See also: Stevens, Alfred Stevens

Alfred Stevens , (May 11th 1823 - August 29th 1906) was a Belgian painter of the Belle Time.

Its life

Alfred Emile Stevens was born with Brussels where it is formed by François-Joseph Navez, a disciple of Jacques-Louis David. He is active mainly with Paris where he settles in 1844. He starts by painting subjects reflecting the miserable life of the lower classes of Paris.
Its table “what one calls vagrancy” draws the attention of Napoleon III during the World Fair of 1855 and pushes this one to rather re-examine the way whose its army stops the vagrants, for the benefit of the image of the army than to that of the vagrants cependant.
During a time, its historical topics and its taste for the Eastern kitsch make a painter fireman of it.
Starting from 1860, it changes subject and it is an enormous success thanks to its tables of young women equipped with the latest fashion posing in elegant interiors: its indoor scenes middle-class bring it closer to Henri Gervex.

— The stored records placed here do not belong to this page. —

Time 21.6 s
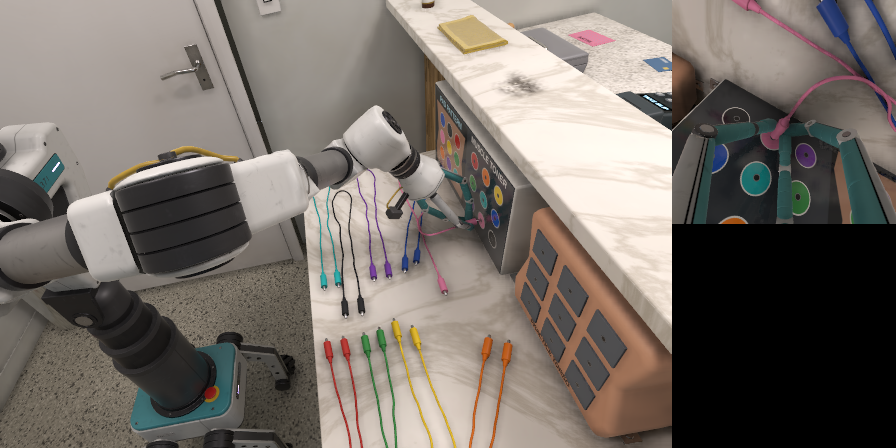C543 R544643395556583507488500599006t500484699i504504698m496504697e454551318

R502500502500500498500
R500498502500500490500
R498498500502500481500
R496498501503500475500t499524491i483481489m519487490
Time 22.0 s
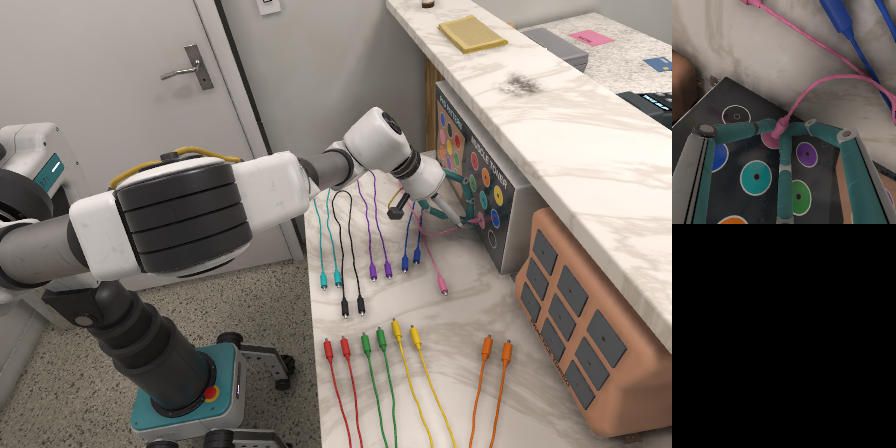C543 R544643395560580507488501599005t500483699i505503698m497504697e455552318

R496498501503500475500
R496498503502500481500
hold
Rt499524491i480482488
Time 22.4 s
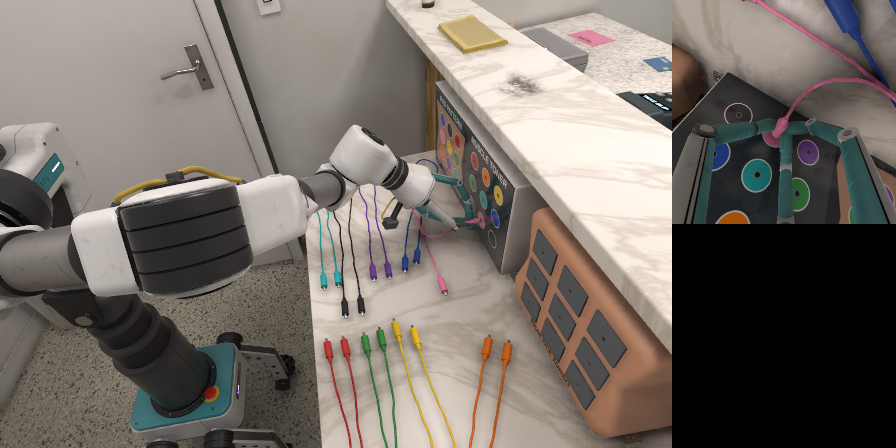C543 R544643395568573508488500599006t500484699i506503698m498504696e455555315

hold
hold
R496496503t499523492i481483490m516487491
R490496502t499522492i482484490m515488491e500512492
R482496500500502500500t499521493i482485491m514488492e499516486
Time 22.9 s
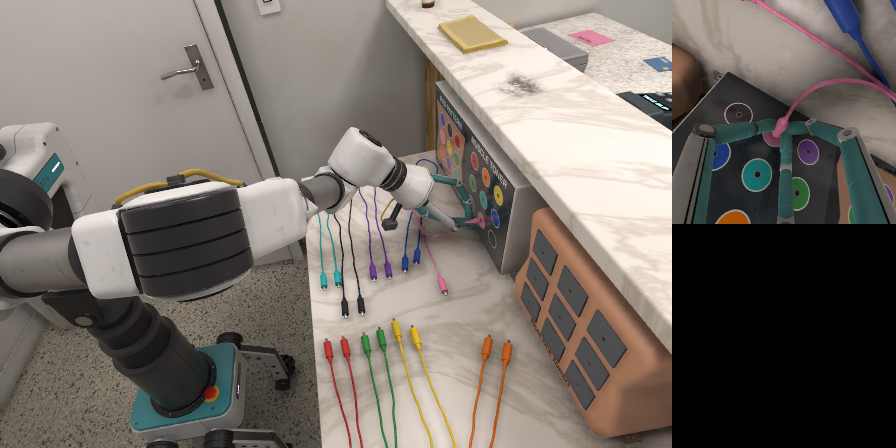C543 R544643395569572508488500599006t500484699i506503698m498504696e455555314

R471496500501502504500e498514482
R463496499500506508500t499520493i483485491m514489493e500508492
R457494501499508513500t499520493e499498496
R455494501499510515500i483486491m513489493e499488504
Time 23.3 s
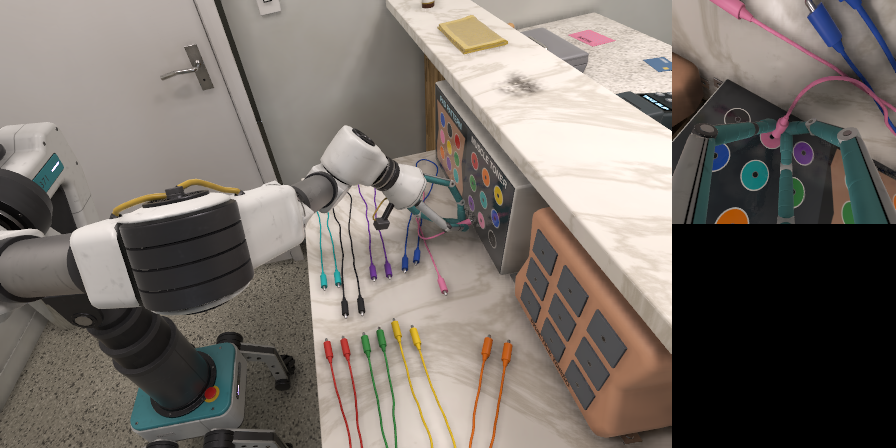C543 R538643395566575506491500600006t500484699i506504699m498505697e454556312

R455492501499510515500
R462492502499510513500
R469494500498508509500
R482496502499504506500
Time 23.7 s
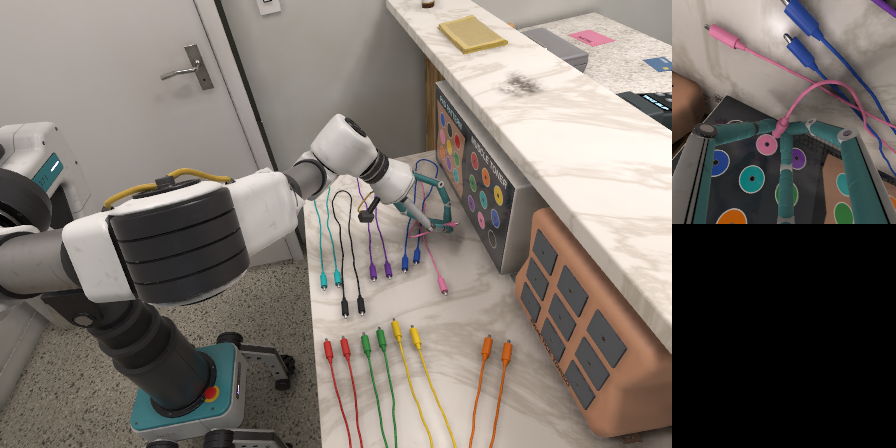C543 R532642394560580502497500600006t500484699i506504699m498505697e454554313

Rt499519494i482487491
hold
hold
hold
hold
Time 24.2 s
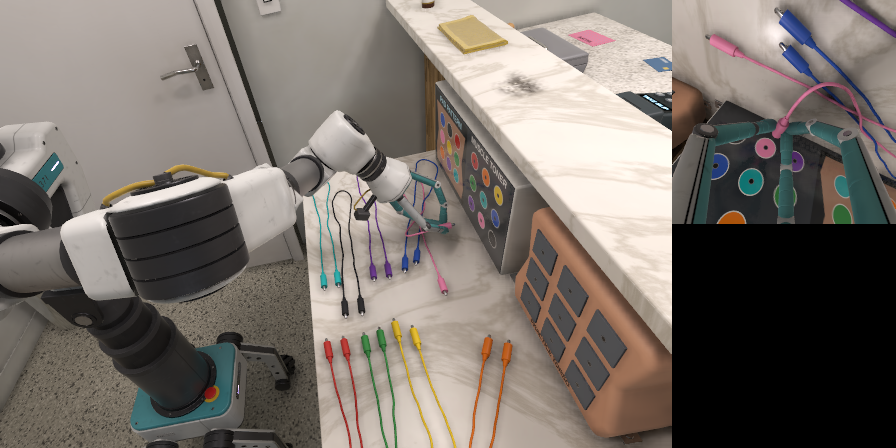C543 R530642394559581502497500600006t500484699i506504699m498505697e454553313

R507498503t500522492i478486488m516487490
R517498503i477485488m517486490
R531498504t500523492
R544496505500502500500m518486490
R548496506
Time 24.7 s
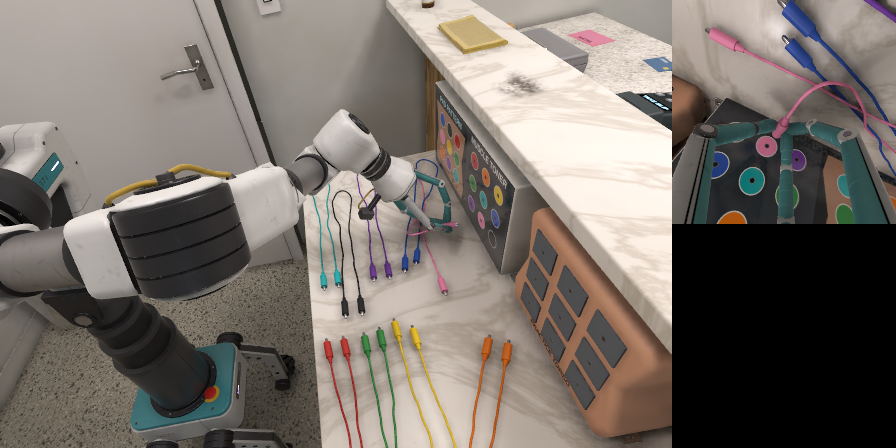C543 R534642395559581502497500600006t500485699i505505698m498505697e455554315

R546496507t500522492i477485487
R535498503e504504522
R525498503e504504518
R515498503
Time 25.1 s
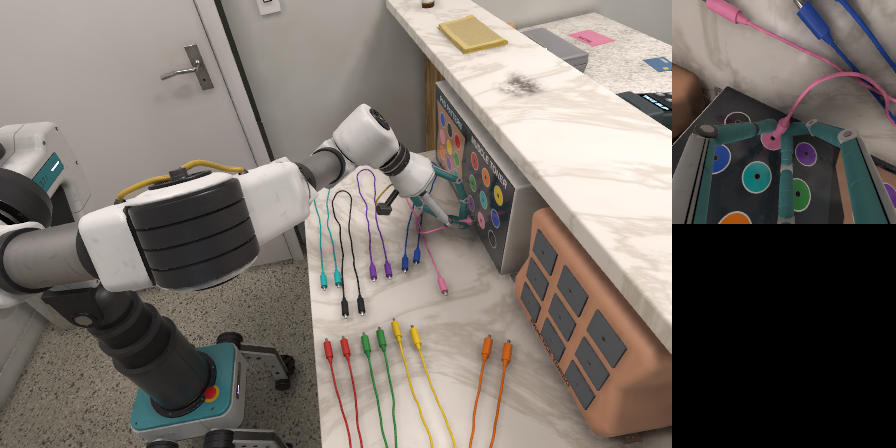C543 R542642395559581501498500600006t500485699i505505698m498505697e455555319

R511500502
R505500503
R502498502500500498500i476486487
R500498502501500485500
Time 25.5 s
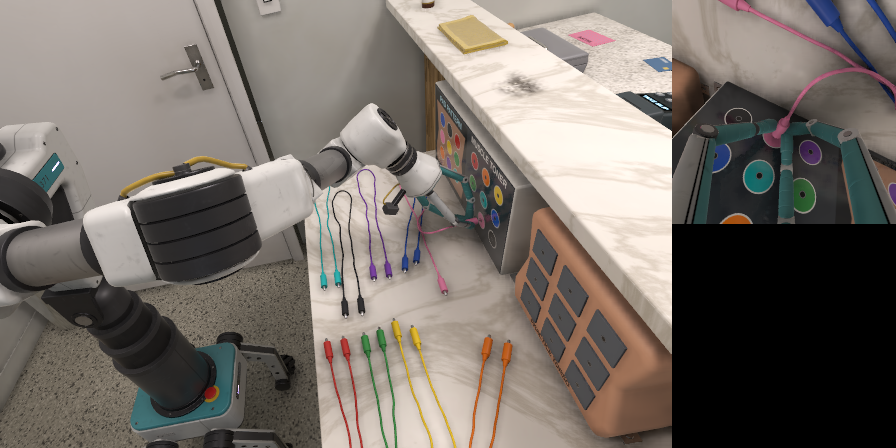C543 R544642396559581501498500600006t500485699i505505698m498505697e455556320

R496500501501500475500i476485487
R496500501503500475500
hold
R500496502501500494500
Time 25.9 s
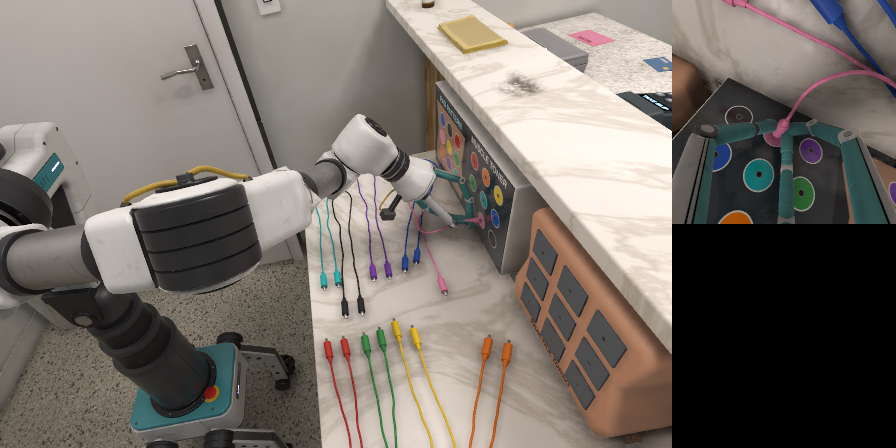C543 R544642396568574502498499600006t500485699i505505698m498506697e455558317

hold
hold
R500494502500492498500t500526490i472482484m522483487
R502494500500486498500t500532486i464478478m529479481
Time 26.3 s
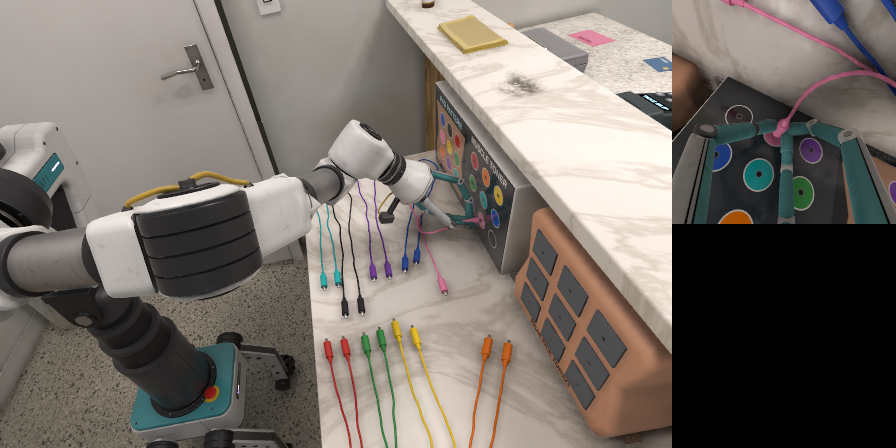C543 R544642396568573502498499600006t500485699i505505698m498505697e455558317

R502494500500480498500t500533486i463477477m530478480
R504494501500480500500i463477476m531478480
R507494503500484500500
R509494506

It is called the Gerald Terborch French, in homage its talent to return the details and the sumptuous fabrics.
It makes a triumph with the World Fair of Paris of 1867 when it receives the Légion of honor. It is as much at ease at the imperial court of Napoleon III and in the high society that in the artistic mediums and Bohemian of the capital. It is a close friend of Manet, to whom it introduces the merchant of tables Paul Durand-Ruel, and of its circle of relations: Degas, Morisot and Baudelaire.
It influences James Whistler with it shares an enthusiasm for the Japanese prints. It paints also coastal navy and scenes in a freer style, almost impressionist, near to Eugene Boudin or Johan Barthold Jongkind.
Towards the end of its life, its style is not without similarity with that of its contemporary John Singer Sargent.
It publishes in 1886 “Impressions on the painting” which is a considerable success.

It is, in 1900, the first artist living to obtain an individual exposure to the School of the Art schools of Paris.
It stops painting as from the years 1890 following health issues and it dies in Paris in 1906.
Its tables one be very popular as far as America, where the Almightyes Vanderbilt with the the United States bought several of them. The majority remained however in France or Belgique.
Like many painters of its generation, it fell completely into the lapse of memory at the expense of the impressionist with which it was however friendly.

List its principal works

  • what one calls vagrancy, (1855), Musée of Orsay.
  • Ophélia, (18??), Royal Museums of the Art schools of Brussels.
  • the bath, (1867), Museum of Orsay.
  • the letter of good-bye, (about 1867), Museum of Orsay.
  • the living room of the artist, (18??), private collection.